Monday, June 29, 2009

Followup on Hitters

I said I would get back to you about some of the hitters from the 2009 draft, so here we go.

First off, let's look at third-round pick outfielder Telvin Nash. To this point, Nash has 16 professional at-bats and sports a .250 average. He's played all but one of his games at home, and the one away game he played in was as a pinch-hitter in the ninth inning. Nash has struck out four times and walked once, which is not a great ratio, but we have a very, very small sample size. Even though his only extra-base hit was a double, Nash and the team have been productive when he bats third in an inning, as the Astros have scored four runs in the four innings when he's batted third. As for his spray chart, Nash has been a pull-hitter this week and hit seven of the 12 batted balls on the ground. When he does hit it in the air, however, Nash has squared up on the ball pretty well, hitting the majority of his fly balls to center field. Again, sample size needs to be considered but we'll check back with Nash later on.
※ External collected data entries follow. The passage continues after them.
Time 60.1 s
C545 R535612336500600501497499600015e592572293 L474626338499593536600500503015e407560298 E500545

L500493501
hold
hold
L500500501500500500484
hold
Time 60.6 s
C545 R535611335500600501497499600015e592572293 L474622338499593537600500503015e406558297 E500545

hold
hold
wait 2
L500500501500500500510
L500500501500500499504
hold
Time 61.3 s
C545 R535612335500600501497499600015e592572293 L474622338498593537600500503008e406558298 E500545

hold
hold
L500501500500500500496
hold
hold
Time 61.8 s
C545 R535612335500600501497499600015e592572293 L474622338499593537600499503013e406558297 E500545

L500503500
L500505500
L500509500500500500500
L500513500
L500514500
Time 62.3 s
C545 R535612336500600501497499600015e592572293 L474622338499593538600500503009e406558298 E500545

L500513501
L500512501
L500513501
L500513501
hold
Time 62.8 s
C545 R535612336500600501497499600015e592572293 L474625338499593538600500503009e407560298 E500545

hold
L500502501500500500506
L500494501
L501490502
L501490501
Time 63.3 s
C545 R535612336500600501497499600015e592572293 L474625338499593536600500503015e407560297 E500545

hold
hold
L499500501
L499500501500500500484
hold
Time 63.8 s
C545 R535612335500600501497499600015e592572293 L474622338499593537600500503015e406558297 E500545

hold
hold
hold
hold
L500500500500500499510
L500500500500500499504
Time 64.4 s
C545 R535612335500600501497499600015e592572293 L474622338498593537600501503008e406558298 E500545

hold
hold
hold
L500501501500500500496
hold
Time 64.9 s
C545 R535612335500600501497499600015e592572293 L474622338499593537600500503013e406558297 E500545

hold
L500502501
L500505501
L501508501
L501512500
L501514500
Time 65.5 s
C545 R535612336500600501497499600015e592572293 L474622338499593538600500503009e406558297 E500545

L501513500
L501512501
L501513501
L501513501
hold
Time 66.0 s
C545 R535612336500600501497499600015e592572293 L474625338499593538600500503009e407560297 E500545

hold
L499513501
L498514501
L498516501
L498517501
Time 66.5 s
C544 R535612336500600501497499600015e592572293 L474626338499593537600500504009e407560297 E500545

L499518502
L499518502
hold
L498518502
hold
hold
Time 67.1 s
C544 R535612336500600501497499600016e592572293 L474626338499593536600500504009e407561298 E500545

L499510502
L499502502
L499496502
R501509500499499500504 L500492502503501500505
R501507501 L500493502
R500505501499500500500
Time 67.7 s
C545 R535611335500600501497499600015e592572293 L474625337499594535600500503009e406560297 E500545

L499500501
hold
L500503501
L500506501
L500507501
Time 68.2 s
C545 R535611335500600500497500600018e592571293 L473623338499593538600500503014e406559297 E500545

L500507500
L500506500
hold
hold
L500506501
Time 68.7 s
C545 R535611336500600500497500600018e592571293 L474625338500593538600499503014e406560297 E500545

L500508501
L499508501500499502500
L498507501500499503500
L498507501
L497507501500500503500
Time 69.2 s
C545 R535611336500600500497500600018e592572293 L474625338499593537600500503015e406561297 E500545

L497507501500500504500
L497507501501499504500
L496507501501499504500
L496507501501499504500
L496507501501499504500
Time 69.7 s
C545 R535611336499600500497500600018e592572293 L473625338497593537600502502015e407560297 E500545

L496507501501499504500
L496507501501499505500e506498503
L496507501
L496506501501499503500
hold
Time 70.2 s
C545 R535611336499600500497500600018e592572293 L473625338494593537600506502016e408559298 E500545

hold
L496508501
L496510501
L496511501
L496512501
Jonathan Meyer has had a rocky start to his big league career, sporting a .071/.133/.179 line after Monday's game. At one point, the opposing team walked the bases loaded with two outs to face Meyer; he flied out to left field to end the inning. Meyer is just scuffling right now, a teenager trying to play professional baseball. He has had little luck at the plate, too, which has hurt his batting stats. Meyer is 1 for 10 on ground balls and 0 for 7 on fly balls in play, which are both under the expected averages for those hit types. With a couple lucky hops, his numbers will rebound. He's also using more of the field than the first few games, with a 10-2-6 split on hits to left-center-right fields. His defense has also been solid, converting 90.48% of his fielding chances and starting one double play. Meyer has seen almost all of his time at third base, but did start at short last night, making four plays in nine innings, including three putouts. Meyer has a range factor of 2.50 at third base which is pretty solid for the position.

Brandon Wikoff is the only college hitter I got a profile done on, and he's sort of an interesting case. His defense is very solid, converting 89.13% of the 46 plays he's fielded. The fifth-round pick out of the University of Illinois-Champagne has turned four double plays and helped either pick off or catch five runners stealing. In 67 innings at shortstop, Wikoff has a Range Factor of 5.51 and has 15 putouts, 26 assists and two errors. Both gaffes were fielding errors and came in is first three games. Wikoff gets to a ton of balls, it seems and has a fairly steady glove. He also appears to be the kind of heads-up player you'd expect to come out of a four-year college, helping make numerous plays in rundown situations. His bat is his weakness right now, but he profiles as sort of a J.B. Shuck-type: he hits the ball a ton on the ground (70.37% of balls in play are grounders), but he also hits for a .263 average on ground balls. He also has been a tad unlucky thus far, since only one of his three line drives have fallen for hits. He will definitely be interesting to follow.

While Nash and Meyer have combined to hit just one line drive (which was caught for an out), Jiovanni Mier has been scalding the ball, picking up both his singles on line drives. The first-round pick has also been something of a good luck charm for the Greeneville team. In eight innings where he's come to bat, the Astros have scored 14 runs while Mier has scored three himself. As a comparison, Meyer has come to bat in 25 innings and the Astros have scored 21 runs, mostly in the big inning category (where Meyer batted fifth or later). Mier saw the team score 12 of those 14 runs when he batted second in the inning. Defensively, Mier has been okay, missing one play in the field but making three put outs by catching two line drives and a pop up, assisting on three plays and making one fielder's choice out. In his two games, he's only seen 19 ground balls and didn't make or see one play in his first start three days ago.

Another guy who caught my attention was 15th round pick Ryan Humphrey out of St. Louis CC Meramac. I didn't have any scouting video on him after the draft, but he has played with a lot of speed in his seven games with Greeneville. The 20-year old is 9 for 24 with a triple, four runs scored, three RBIs, one walk and seven strikeouts. Humphrey was successful on both of his stolen base attempts and even helped manufacture a run in one of the box scores I looked at, reaching with a single, then stealing second before scoring on a single to right field. His speed is definitely there, so hopefully he continues to showcase it.